WASHINGTON (Reuters) - Current and former CEOs of three major U.S. financial institutions deeply involved in the widening subprime mortgage crisis were asked on Monday by a Congressional committee to testify at a hearing next month on their massive pay and severance packages.

A House of Representatives panel invited Countrywide Financial Corp CFC.N CEO Angelo Mozilo, former Citigroup Inc (C.N) CEO Charles Prince and former Merrill Lynch & Co Inc MER.N CEO Stanley O'Neal to appear and answer questions on February 7.

House Oversight and Government Reform Committee Chairman Henry Waxman, a 17-term California Democrat, said he was seeking testimony from the executives as part of an "ongoing investigation into executive pay."

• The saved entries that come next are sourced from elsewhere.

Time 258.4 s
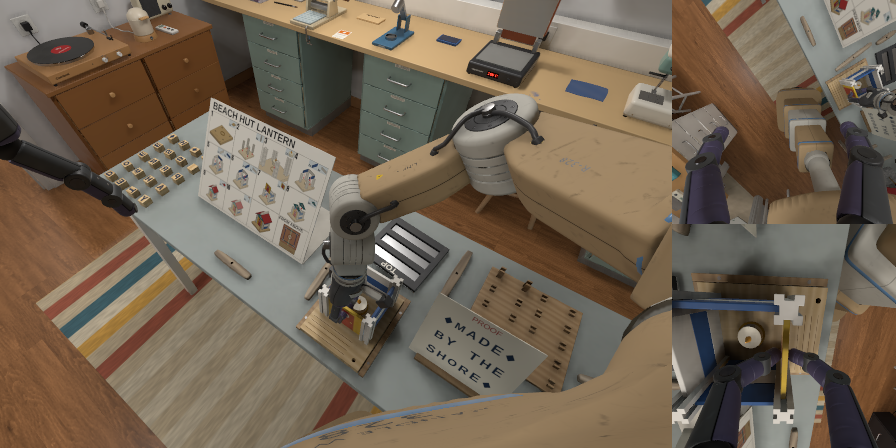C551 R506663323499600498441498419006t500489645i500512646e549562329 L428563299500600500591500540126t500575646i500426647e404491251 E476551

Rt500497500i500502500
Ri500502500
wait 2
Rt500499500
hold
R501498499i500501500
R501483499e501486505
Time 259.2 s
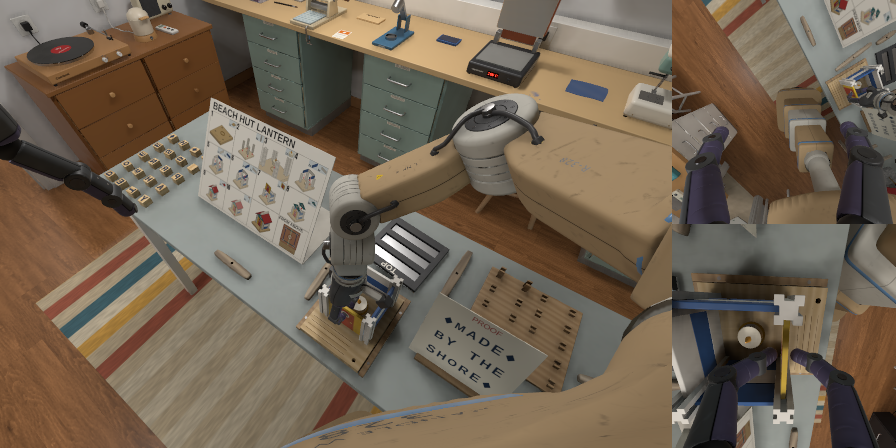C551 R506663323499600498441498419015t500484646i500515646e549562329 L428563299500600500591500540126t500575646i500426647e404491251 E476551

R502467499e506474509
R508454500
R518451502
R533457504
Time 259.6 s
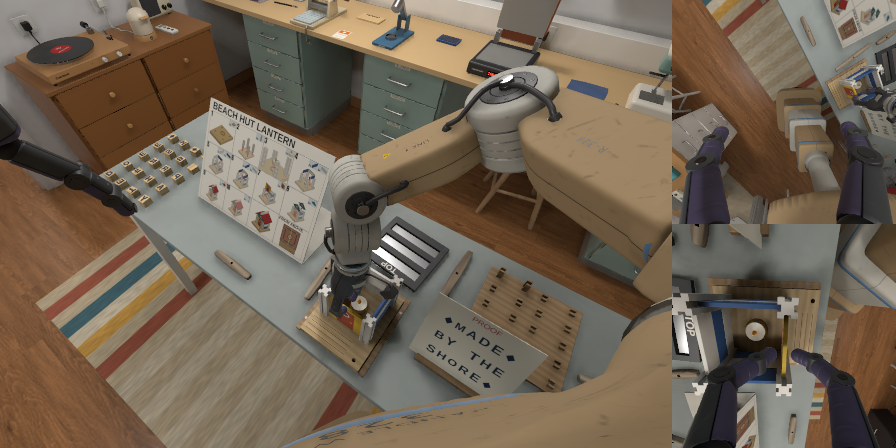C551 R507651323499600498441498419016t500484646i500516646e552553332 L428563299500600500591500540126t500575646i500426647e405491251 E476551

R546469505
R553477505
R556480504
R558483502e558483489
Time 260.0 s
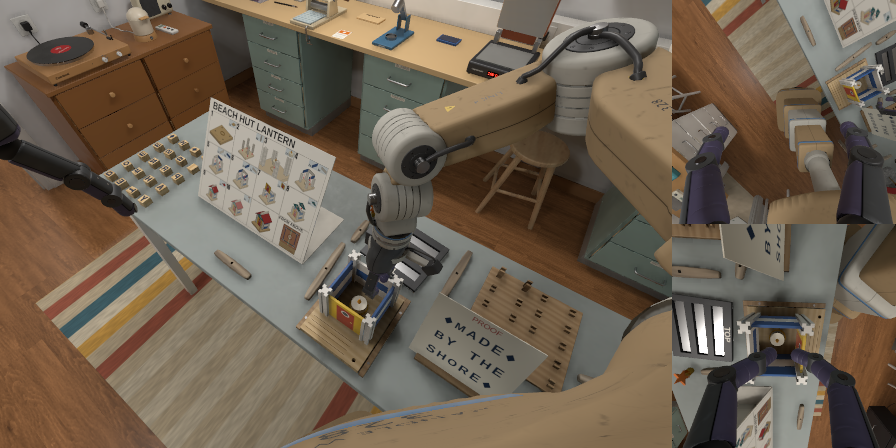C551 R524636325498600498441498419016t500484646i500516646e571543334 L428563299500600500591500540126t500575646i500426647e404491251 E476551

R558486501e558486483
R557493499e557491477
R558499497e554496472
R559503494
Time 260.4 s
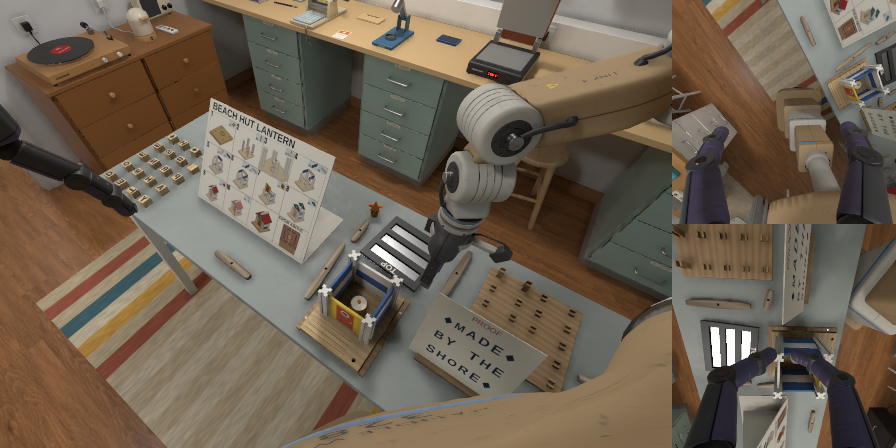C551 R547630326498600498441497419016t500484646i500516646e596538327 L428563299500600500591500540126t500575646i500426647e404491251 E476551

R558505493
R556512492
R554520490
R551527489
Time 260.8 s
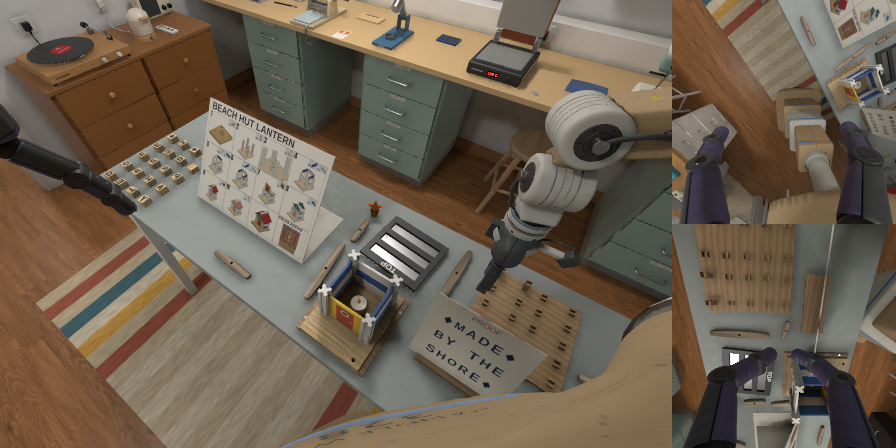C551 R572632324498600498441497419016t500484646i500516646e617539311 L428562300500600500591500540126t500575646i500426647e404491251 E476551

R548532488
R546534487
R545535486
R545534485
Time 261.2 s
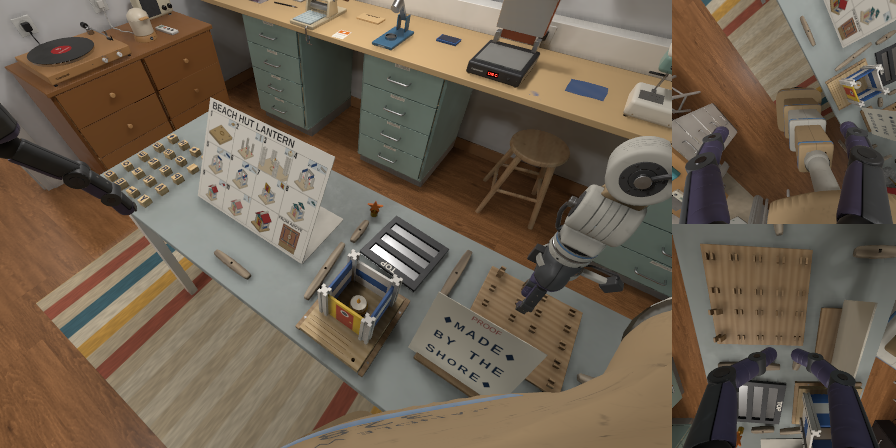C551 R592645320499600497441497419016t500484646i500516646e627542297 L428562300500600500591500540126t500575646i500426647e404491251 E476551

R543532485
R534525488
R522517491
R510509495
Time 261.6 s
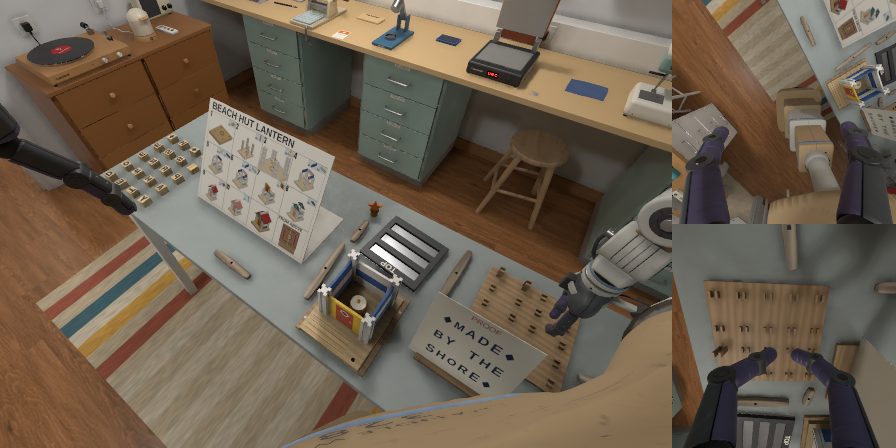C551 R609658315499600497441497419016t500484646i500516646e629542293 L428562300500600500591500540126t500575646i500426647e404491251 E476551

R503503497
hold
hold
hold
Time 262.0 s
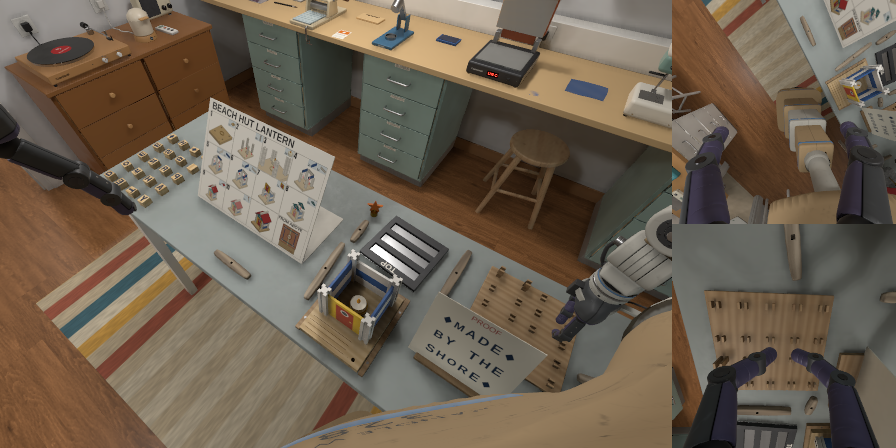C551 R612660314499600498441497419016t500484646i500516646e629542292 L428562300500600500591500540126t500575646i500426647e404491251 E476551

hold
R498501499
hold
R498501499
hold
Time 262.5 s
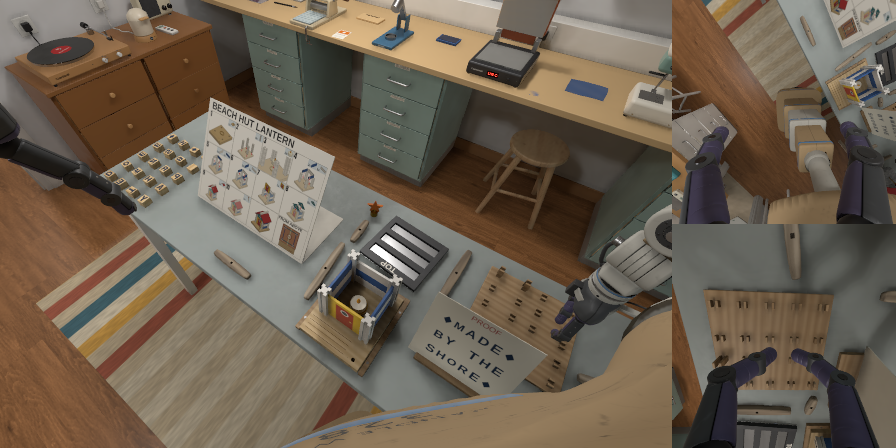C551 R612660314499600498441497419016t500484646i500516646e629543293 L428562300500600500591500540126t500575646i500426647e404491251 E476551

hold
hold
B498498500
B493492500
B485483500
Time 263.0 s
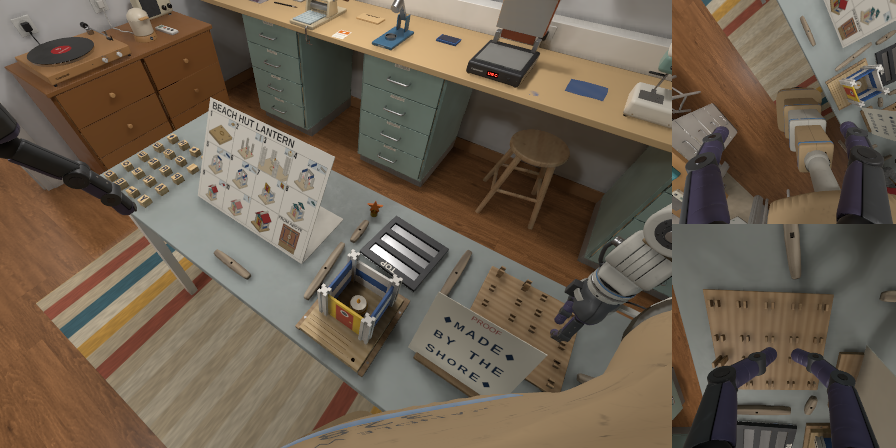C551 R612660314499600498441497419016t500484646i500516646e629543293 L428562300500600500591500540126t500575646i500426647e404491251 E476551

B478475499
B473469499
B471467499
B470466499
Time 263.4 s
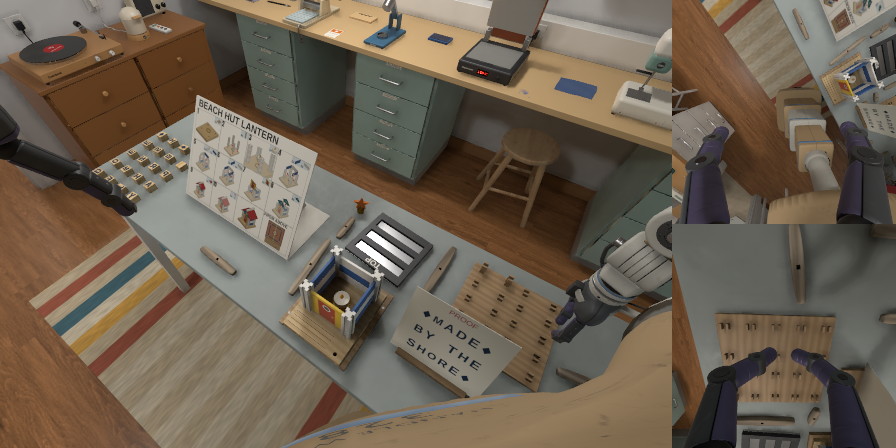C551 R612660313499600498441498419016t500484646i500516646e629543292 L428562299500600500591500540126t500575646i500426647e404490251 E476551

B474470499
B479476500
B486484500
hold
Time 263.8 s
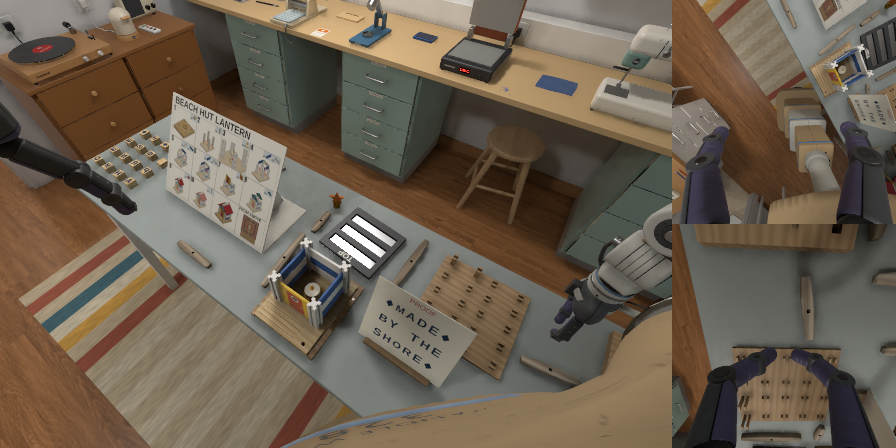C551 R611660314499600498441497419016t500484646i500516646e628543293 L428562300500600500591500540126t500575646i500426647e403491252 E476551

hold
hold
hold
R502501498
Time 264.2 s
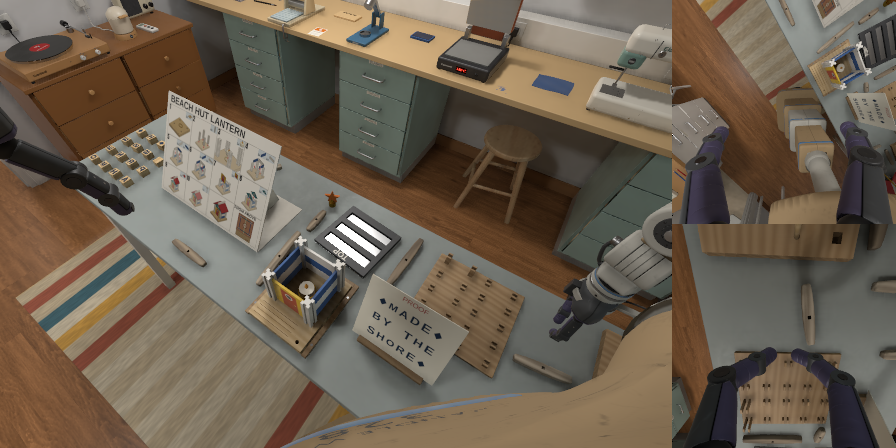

In a letter on the hearing sent to Mozilo, Waxman wrote: "According to recent press reports, if Bank of America Corp (BAC.N) completes its proposed purchase of Countrywide Financial, you stand to collect tens of millions of dollars in severance payments and other compensation."

Waxman asked Mozilo to be prepared to explain how his compensation package aligns with shareholders' interests and whether it "is justified in light of your company's recent performance and its role in the national mortgage crisis."

Bank of America said on Friday it agreed to acquire Countrywide -- the largest U.S. mortgage lender and the poster child, say critics, for the subprime crisis -- for $4 billion.

Prince quit in early November as chief executive while Citigroup posted billions of dollars in subprime losses and O'Neal was ousted amid similar circumstances at Merrill Lynch.

Despite these problems, Merrill said O'Neal would collect about $161.5 million in stock awards and benefits after leaving. One expert estimated shortly after his resignation that Prince would depart Citi with about $31 million.

The same House committee held a hearing last month on executive pay during which Waxman said: "In the 1980s, the CEOs of the nation's largest companies were paid 40 times more than the average employee. Now they make over 600 times more. At a typical company, 10 percent of corporate profits -- a staggering sum -- goes into the pockets of top executives."